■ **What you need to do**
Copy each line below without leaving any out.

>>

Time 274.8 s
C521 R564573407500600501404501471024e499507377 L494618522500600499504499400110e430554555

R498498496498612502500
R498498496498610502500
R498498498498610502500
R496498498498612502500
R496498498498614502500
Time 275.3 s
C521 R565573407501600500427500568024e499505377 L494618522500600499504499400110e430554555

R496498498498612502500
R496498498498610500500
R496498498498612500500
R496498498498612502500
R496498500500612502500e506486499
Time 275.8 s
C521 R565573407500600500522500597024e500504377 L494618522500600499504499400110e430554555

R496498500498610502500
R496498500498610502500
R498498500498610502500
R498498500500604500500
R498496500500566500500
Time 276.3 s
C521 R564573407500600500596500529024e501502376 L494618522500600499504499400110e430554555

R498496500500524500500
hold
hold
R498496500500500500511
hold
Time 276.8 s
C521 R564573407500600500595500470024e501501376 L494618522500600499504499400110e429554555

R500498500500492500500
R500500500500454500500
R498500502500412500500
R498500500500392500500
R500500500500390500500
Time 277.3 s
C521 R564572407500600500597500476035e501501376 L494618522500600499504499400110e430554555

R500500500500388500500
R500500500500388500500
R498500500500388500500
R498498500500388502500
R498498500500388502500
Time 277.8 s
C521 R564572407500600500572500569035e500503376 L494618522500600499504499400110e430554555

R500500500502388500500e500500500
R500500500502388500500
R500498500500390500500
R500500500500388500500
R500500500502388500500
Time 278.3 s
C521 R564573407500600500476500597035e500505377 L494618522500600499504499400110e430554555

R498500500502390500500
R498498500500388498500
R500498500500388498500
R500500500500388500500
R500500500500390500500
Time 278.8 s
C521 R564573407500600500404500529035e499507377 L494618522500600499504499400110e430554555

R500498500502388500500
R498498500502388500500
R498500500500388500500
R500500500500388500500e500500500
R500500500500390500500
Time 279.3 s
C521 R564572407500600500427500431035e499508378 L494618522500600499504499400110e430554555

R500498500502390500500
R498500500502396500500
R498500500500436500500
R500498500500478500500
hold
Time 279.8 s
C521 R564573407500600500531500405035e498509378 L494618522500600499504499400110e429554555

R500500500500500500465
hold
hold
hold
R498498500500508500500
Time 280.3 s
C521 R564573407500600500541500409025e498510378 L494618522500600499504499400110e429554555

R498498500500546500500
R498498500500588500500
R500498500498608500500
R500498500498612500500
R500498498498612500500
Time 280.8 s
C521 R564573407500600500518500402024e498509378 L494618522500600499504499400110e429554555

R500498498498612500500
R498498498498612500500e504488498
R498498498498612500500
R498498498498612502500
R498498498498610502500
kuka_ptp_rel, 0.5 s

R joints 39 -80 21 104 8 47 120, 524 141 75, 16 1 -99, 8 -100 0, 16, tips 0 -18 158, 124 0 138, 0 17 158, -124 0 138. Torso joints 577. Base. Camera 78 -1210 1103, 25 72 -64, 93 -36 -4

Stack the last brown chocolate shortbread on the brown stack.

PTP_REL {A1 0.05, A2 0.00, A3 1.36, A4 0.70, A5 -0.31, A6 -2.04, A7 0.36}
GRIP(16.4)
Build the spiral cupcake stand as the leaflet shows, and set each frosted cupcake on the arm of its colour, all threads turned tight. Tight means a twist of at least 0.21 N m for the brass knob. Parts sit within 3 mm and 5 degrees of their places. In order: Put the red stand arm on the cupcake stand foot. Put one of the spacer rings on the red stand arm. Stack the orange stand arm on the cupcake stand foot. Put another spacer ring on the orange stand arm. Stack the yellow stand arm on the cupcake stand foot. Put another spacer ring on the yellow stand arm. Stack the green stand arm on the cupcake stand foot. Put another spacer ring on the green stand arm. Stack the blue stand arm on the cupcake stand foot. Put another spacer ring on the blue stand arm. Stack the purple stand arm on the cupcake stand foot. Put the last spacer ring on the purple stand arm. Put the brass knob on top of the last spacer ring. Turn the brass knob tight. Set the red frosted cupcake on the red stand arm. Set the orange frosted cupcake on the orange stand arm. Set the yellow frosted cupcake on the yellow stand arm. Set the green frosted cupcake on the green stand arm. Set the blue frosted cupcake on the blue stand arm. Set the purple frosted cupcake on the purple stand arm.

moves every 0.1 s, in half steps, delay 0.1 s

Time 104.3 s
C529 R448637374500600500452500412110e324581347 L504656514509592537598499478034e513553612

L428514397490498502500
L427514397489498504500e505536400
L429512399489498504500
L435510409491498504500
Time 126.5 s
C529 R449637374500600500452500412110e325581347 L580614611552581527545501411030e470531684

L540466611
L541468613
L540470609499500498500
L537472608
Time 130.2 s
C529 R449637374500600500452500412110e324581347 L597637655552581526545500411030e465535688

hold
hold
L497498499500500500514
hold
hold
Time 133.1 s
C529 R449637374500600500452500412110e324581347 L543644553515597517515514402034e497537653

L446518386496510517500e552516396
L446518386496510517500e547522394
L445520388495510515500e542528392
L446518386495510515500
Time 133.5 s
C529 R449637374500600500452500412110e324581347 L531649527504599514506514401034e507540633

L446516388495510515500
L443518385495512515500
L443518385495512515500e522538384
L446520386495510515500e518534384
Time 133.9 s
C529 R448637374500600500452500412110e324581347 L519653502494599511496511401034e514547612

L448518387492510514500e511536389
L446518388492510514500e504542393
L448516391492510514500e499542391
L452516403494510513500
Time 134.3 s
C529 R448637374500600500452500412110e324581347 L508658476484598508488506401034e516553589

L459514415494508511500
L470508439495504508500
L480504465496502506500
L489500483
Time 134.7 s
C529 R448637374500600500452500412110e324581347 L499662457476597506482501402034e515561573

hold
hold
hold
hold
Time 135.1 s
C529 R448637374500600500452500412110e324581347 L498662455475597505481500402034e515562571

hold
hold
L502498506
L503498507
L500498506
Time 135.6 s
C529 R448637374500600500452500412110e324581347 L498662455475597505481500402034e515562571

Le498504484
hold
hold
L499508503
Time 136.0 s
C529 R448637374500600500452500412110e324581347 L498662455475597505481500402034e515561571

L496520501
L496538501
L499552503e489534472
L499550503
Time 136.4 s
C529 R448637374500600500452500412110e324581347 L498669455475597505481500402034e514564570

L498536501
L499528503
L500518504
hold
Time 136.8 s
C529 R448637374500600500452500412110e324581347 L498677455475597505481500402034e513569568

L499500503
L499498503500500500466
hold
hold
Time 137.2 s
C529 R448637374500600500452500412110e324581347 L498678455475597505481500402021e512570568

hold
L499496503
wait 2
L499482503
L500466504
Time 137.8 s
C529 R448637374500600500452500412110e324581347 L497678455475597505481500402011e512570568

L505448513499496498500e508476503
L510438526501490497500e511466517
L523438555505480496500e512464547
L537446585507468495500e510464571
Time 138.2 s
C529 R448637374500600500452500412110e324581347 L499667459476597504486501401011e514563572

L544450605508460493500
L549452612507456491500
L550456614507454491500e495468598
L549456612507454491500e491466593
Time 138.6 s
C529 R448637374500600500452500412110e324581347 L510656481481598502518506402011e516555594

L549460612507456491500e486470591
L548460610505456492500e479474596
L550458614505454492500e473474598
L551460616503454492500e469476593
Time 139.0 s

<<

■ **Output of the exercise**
Time 274.8 s
C521 R564573407500600501404501471024e499507377 L494618522500600499504499400110e430554555

R498498496498612502500
R498498496498610502500
R498498498498610502500
R496498498498612502500
R496498498498614502500
Time 275.3 s
C521 R565573407501600500427500568024e499505377 L494618522500600499504499400110e430554555

R496498498498612502500
R496498498498610500500
R496498498498612500500
R496498498498612502500
R496498500500612502500e506486499
Time 275.8 s
C521 R565573407500600500522500597024e500504377 L494618522500600499504499400110e430554555

R496498500498610502500
R496498500498610502500
R498498500498610502500
R498498500500604500500
R498496500500566500500
Time 276.3 s
C521 R564573407500600500596500529024e501502376 L494618522500600499504499400110e430554555

R498496500500524500500
hold
hold
R498496500500500500511
hold
Time 276.8 s
C521 R564573407500600500595500470024e501501376 L494618522500600499504499400110e429554555

R500498500500492500500
R500500500500454500500
R498500502500412500500
R498500500500392500500
R500500500500390500500
Time 277.3 s
C521 R564572407500600500597500476035e501501376 L494618522500600499504499400110e430554555

R500500500500388500500
R500500500500388500500
R498500500500388500500
R498498500500388502500
R498498500500388502500
Time 277.8 s
C521 R564572407500600500572500569035e500503376 L494618522500600499504499400110e430554555

R500500500502388500500e500500500
R500500500502388500500
R500498500500390500500
R500500500500388500500
R500500500502388500500
Time 278.3 s
C521 R564573407500600500476500597035e500505377 L494618522500600499504499400110e430554555

R498500500502390500500
R498498500500388498500
R500498500500388498500
R500500500500388500500
R500500500500390500500
Time 278.8 s
C521 R564573407500600500404500529035e499507377 L494618522500600499504499400110e430554555

R500498500502388500500
R498498500502388500500
R498500500500388500500
R500500500500388500500e500500500
R500500500500390500500
Time 279.3 s
C521 R564572407500600500427500431035e499508378 L494618522500600499504499400110e430554555

R500498500502390500500
R498500500502396500500
R498500500500436500500
R500498500500478500500
hold
Time 279.8 s
C521 R564573407500600500531500405035e498509378 L494618522500600499504499400110e429554555

R500500500500500500465
hold
hold
hold
R498498500500508500500
Time 280.3 s
C521 R564573407500600500541500409025e498510378 L494618522500600499504499400110e429554555

R498498500500546500500
R498498500500588500500
R500498500498608500500
R500498500498612500500
R500498498498612500500
Time 280.8 s
C521 R564573407500600500518500402024e498509378 L494618522500600499504499400110e429554555

R500498498498612500500
R498498498498612500500e504488498
R498498498498612500500
R498498498498612502500
R498498498498610502500
kuka_ptp_rel, 0.5 s

R joints 39 -80 21 104 8 47 120, 524 141 75, 16 1 -99, 8 -100 0, 16, tips 0 -18 158, 124 0 138, 0 17 158, -124 0 138. Torso joints 577. Base. Camera 78 -1210 1103, 25 72 -64, 93 -36 -4

Stack the last brown chocolate shortbread on the brown stack.

PTP_REL {A1 0.05, A2 0.00, A3 1.36, A4 0.70, A5 -0.31, A6 -2.04, A7 0.36}
GRIP(16.4)
Build the spiral cupcake stand as the leaflet shows, and set each frosted cupcake on the arm of its colour, all threads turned tight. Tight means a twist of at least 0.21 N m for the brass knob. Parts sit within 3 mm and 5 degrees of their places. In order: Put the red stand arm on the cupcake stand foot. Put one of the spacer rings on the red stand arm. Stack the orange stand arm on the cupcake stand foot. Put another spacer ring on the orange stand arm. Stack the yellow stand arm on the cupcake stand foot. Put another spacer ring on the yellow stand arm. Stack the green stand arm on the cupcake stand foot. Put another spacer ring on the green stand arm. Stack the blue stand arm on the cupcake stand foot. Put another spacer ring on the blue stand arm. Stack the purple stand arm on the cupcake stand foot. Put the last spacer ring on the purple stand arm. Put the brass knob on top of the last spacer ring. Turn the brass knob tight. Set the red frosted cupcake on the red stand arm. Set the orange frosted cupcake on the orange stand arm. Set the yellow frosted cupcake on the yellow stand arm. Set the green frosted cupcake on the green stand arm. Set the blue frosted cupcake on the blue stand arm. Set the purple frosted cupcake on the purple stand arm.

moves every 0.1 s, in half steps, delay 0.1 s

Time 104.3 s
C529 R448637374500600500452500412110e324581347 L504656514509592537598499478034e513553612

L428514397490498502500
L427514397489498504500e505536400
L429512399489498504500
L435510409491498504500
Time 126.5 s
C529 R449637374500600500452500412110e325581347 L580614611552581527545501411030e470531684

L540466611
L541468613
L540470609499500498500
L537472608
Time 130.2 s
C529 R449637374500600500452500412110e324581347 L597637655552581526545500411030e465535688

hold
hold
L497498499500500500514
hold
hold
Time 133.1 s
C529 R449637374500600500452500412110e324581347 L543644553515597517515514402034e497537653

L446518386496510517500e552516396
L446518386496510517500e547522394
L445520388495510515500e542528392
L446518386495510515500
Time 133.5 s
C529 R449637374500600500452500412110e324581347 L531649527504599514506514401034e507540633

L446516388495510515500
L443518385495512515500
L443518385495512515500e522538384
L446520386495510515500e518534384
Time 133.9 s
C529 R448637374500600500452500412110e324581347 L519653502494599511496511401034e514547612

L448518387492510514500e511536389
L446518388492510514500e504542393
L448516391492510514500e499542391
L452516403494510513500
Time 134.3 s
C529 R448637374500600500452500412110e324581347 L508658476484598508488506401034e516553589

L459514415494508511500
L470508439495504508500
L480504465496502506500
L489500483
Time 134.7 s
C529 R448637374500600500452500412110e324581347 L499662457476597506482501402034e515561573

hold
hold
hold
hold
Time 135.1 s
C529 R448637374500600500452500412110e324581347 L498662455475597505481500402034e515562571

hold
hold
L502498506
L503498507
L500498506
Time 135.6 s
C529 R448637374500600500452500412110e324581347 L498662455475597505481500402034e515562571

Le498504484
hold
hold
L499508503
Time 136.0 s
C529 R448637374500600500452500412110e324581347 L498662455475597505481500402034e515561571

L496520501
L496538501
L499552503e489534472
L499550503
Time 136.4 s
C529 R448637374500600500452500412110e324581347 L498669455475597505481500402034e514564570

L498536501
L499528503
L500518504
hold
Time 136.8 s
C529 R448637374500600500452500412110e324581347 L498677455475597505481500402034e513569568

L499500503
L499498503500500500466
hold
hold
Time 137.2 s
C529 R448637374500600500452500412110e324581347 L498678455475597505481500402021e512570568

hold
L499496503
wait 2
L499482503
L500466504
Time 137.8 s
C529 R448637374500600500452500412110e324581347 L497678455475597505481500402011e512570568

L505448513499496498500e508476503
L510438526501490497500e511466517
L523438555505480496500e512464547
L537446585507468495500e510464571
Time 138.2 s
C529 R448637374500600500452500412110e324581347 L499667459476597504486501401011e514563572

L544450605508460493500
L549452612507456491500
L550456614507454491500e495468598
L549456612507454491500e491466593
Time 138.6 s
C529 R448637374500600500452500412110e324581347 L510656481481598502518506402011e516555594

L549460612507456491500e486470591
L548460610505456492500e479474596
L550458614505454492500e473474598
L551460616503454492500e469476593
Time 139.0 s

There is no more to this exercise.